Warren Buffett’s two rules of money are simple. #1 Don’t lose money, #2 See rule #1. To that end, it’s been an extremely volatile market to say the least. There is a non-war war going on, oil infrastructure has been destroyed and there may be more to come.
Since I don’t like losing money, I have moved to large cash position, much like Warren Buffett but I like to stay invested and squeeze out income or returns somehow. I generally am thrilled to earn 10% return on an investment and my collar app is helping me do that even during volatile markets.

I run the app daily and yesterday gave me the list above for long term collars. I also have output for short term collars and ones specific to ETFs to cover different time horizons and equity instruments. As you can see from the image above, there were slim pickings and it’s been like that for a while. The volatility makes it difficult to find good collars.

I took the plunge and bought 100 shares of Amazon today and sold the March 19 2027 $250 call and bought the March 19 2027 $230 put. Essentially this is a minimal loss trade should Amazon tank but an upside cap close to 10% (annualized) should Amazon continue to rally and grow beyond.
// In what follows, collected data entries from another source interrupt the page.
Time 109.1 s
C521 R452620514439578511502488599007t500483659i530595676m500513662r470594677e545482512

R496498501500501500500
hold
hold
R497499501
This is the first item highlighted in the app output above, I considered the other for higher gains but it also had higher potential losses and in this volatile market, I will take minimal losses versus riskier gains.
The key here is I can always roll the option into the future if I want to keep Amazon and have the right to sell it at $230 if things go badly for Amazon.
I also have collars around NVDA, IBIT, IGV, SLV, GLD, and GNRC and all are providing either minimal to zero losses and/or 10% upside return (annualized).